Start. It’s perhaps stating the bleedin’ obvious, but upon receipt of diagnosis everything pretty much changes. The wheel, as they say, takes a fresh spin, but also tilts on its axis just a little … or a lot, depending on what it means to you personally. What is certain is that in certain, and quite important, circumstances, you are no longer a person but a patient. You are your condition. This can be problematic, in a number of ways, not least for you (that’s the patient, btw). In terms of the system you are now a set of symptoms, a set of boxes to tick (and, mark you, a pricey set of boxes). This much is reasonably obvious. You may not expect it, but you realise pretty quickly that most of the time professionals address the symptoms not the person – that is left up to support groups and so on. Unfortunately, this disjunct can lead to a lack of meaningful communication between system and patient … and it’s even happening here. In attempting to deal in the abstract, I am repeating the same error.

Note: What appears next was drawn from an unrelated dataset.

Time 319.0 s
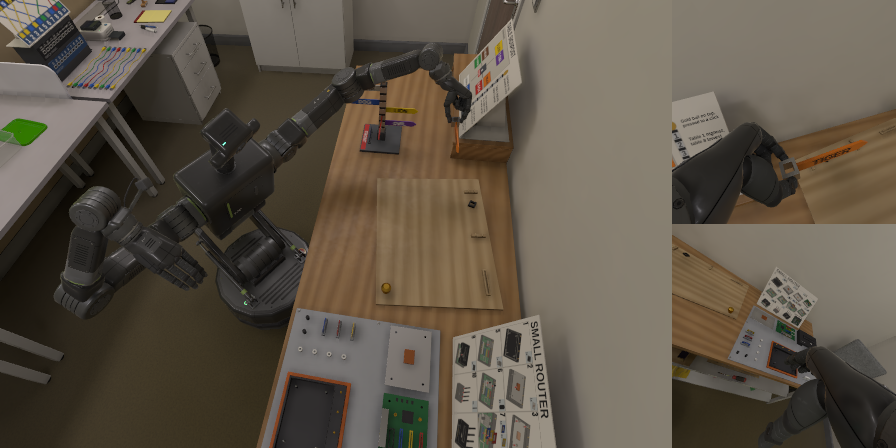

It’s tough. It’s tough for professionals not to treat you as if you merely your condition. It’s tough for you to think of yourself outside of your condition. People you meet who you tell of your particular issue often seem to find it hard not to label you PD – after all, why not? It’s a convenient and useful sticker. Personally, I tell people as and when it becomes relevant – when I fall asleep while talking to them, for example! Naturally, in the early days of discovery and accommodation, PD does take you over just a little. You can come across as overly focused on the condition (hardly bleedin surprising, I mean …), and people you meet naturally remember this part of you, as it’s both the most memorable and the most convenient descriptor. You become your disease.
Now, we all deal with things differently, and this post by Tom Isaacs is a case in point. It describes very neatly how he sees his journey with PD, and has a lot going for it. But it’s just his journey. This is how he sees things. The comments are instructive, I think … they demonstrate how people can fixate on certain aspects of the disease, psychologically speaking, and thus see that as ‘the cure’. To me, it can dip into the realms of self-help, which is anathema.
The point is that there is no one size fits all with PD. The disease itself is remarkably personal – it manifests in each person differently and stubbornly refuses to follow set patterns, predictable developments. It’s largely a clinical diagnosis, inasmuch as only the effects, not the cause, is available for observation – we don’t make enough dopamine because these cells snuff it, but we don’t know why. There is no PD pathogen.
This means, I think, that how the patient (sorry, pretty much had to use that word) perceives their progression is of vital importance. PD won’t fit into a box, because it doesn’t work like that. What works for Tom may not work for me.
PD becomes part of our identity, but PD doesn’t define you. You define it.